Hızlı göz hareketlerinin (nistagmus) varlığı durumunda bu nistagmusun özellikleri (yönü, şiddeti, yorulma olup olmadığı gibi) vertigonun beyne veya kulağa ait sebepler açısından ayırt edilmesine katkı sağlar.
Vertigo (Baş Dönmesi) tedavisi nasıl yapılmalıdır?

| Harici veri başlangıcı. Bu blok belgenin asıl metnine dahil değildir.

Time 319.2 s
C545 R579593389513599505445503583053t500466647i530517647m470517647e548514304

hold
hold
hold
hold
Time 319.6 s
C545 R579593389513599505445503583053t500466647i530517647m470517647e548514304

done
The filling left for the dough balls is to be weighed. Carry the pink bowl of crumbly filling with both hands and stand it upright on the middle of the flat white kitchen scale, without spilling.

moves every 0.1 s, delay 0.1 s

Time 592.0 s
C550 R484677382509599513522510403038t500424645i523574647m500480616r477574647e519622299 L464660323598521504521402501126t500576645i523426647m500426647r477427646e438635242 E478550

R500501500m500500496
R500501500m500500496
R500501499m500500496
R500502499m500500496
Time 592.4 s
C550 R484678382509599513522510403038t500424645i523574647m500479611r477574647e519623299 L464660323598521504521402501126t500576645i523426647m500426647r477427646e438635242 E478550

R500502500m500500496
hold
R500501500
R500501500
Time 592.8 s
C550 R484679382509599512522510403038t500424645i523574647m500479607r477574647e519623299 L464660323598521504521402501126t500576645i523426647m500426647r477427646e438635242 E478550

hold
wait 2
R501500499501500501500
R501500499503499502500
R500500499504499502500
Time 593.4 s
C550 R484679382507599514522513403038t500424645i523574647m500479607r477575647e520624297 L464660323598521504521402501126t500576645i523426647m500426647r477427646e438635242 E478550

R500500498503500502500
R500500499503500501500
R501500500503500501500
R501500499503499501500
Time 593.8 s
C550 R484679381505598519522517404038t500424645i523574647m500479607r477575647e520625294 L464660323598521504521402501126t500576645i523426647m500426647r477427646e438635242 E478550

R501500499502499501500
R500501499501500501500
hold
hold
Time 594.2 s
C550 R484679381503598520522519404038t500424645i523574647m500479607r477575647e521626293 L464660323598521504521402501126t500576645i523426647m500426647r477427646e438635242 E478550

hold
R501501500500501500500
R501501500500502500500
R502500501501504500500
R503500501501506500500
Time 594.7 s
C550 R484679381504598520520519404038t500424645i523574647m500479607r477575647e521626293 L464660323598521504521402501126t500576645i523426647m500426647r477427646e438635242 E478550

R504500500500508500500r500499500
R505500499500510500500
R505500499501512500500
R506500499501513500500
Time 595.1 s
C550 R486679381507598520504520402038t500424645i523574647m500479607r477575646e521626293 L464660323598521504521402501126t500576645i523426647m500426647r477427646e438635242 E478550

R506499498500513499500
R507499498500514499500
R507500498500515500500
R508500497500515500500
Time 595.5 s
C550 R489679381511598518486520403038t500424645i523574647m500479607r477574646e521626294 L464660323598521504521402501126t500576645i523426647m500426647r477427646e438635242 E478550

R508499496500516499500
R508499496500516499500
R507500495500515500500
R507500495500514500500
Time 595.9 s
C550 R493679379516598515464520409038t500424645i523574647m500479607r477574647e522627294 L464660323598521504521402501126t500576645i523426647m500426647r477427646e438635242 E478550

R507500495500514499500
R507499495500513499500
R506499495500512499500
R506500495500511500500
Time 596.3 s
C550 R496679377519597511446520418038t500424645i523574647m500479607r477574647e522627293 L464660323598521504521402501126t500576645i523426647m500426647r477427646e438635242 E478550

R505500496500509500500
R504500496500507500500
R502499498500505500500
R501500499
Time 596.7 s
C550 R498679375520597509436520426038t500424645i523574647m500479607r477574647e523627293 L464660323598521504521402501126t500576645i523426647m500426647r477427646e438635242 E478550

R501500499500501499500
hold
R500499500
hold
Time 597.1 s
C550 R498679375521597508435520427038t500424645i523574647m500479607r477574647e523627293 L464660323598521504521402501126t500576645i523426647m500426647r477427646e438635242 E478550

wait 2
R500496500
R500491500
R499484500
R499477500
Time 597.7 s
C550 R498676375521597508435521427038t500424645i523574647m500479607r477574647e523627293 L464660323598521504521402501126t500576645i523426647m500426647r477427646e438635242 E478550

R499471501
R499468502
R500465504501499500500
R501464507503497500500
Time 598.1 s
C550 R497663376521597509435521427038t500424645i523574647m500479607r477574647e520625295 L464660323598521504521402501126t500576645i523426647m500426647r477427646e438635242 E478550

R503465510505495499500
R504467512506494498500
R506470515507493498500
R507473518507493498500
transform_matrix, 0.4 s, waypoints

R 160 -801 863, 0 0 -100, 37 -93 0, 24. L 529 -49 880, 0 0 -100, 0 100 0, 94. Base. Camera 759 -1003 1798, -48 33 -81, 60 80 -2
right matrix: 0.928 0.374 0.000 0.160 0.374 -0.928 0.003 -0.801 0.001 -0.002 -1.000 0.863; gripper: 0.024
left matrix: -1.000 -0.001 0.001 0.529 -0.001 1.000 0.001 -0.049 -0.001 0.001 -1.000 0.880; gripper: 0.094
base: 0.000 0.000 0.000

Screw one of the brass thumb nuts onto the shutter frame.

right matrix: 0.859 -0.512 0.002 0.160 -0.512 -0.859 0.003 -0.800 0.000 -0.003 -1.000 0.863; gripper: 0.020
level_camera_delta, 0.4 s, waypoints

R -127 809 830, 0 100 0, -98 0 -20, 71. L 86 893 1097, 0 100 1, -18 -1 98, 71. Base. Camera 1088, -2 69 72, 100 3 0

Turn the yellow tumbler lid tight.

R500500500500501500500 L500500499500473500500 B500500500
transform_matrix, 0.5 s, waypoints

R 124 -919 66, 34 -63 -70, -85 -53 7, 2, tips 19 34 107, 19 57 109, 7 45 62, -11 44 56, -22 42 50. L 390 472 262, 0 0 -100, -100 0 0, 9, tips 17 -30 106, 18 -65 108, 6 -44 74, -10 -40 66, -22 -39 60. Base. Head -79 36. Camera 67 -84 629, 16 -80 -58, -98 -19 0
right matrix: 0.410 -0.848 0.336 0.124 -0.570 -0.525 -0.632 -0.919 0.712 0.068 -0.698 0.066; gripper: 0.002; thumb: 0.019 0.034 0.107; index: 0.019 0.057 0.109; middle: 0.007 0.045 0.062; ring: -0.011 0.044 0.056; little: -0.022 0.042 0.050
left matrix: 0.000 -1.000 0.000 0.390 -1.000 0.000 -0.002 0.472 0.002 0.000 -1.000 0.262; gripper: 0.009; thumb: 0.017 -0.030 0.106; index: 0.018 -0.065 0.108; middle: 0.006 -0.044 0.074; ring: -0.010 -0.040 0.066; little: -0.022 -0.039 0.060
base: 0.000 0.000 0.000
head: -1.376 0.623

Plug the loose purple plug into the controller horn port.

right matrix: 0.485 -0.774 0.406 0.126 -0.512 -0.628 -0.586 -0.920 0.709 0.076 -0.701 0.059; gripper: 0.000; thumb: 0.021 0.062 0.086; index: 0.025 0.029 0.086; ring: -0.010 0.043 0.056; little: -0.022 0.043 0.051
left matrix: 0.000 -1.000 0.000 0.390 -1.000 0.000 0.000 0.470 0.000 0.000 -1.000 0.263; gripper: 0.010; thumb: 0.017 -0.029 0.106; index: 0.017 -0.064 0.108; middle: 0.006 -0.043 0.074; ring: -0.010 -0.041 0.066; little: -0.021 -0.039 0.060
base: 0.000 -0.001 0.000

Vertigo tedavisi öncelikle sebebi biliniyorsa, sebebe yönelik olmalıdır. Ancak sıklıkla belirgin bir sebep bulunamadığı için tedavi belirli bir hastalığa özel olmadan da yapılabilir. Bu tedavi önlemleri;
- Tetikleyici faktörlerin ortadan kaldırılması
- Hastada mevcut stresin önlenmesi
- Alkol ve sigara içiminin yasaklanması
- Kafein ve tuz kısıtlaması
- Vertigoyu ortaya çıkaran pozisyon veya diğer faktörler belirlenmişse bunlardan kaçınılması
- İlaç tedavisi:
- Denge sistemini düzenlemeye ve/veya sedasyon yapmaya dönük ilaçlar (dimenhidrinate, diazepam, betahistine gibi)
- İşitme kaybı ile birlikte olan vertigolarda streptomisin veya gentamisin gibi kulağa toksik etkisi olan ilaçlar
- Cerrahi Tedavi: Uzun süreli ilaç tedavilerine cevap vermeyen durumlarda kullanılır. Bunlar da kendi içlerinde” destrüktif (mevcut işitmenin feda edildiği) vertigo ameliyatı ve “konservatif (işitmenin korunduğu) ameliyatlar olmak üzere ikiye ayrılır. Destrüktif ameliyatlara örnek iç kulağın ortadan kaldırıldığı “labirentektomi” ameliyatları konservatif ameliyatlara örnek ise “endolenfatik kese cerrahisi” ve “denge sinirinin kesilmesi” gibi ameliyatlardır.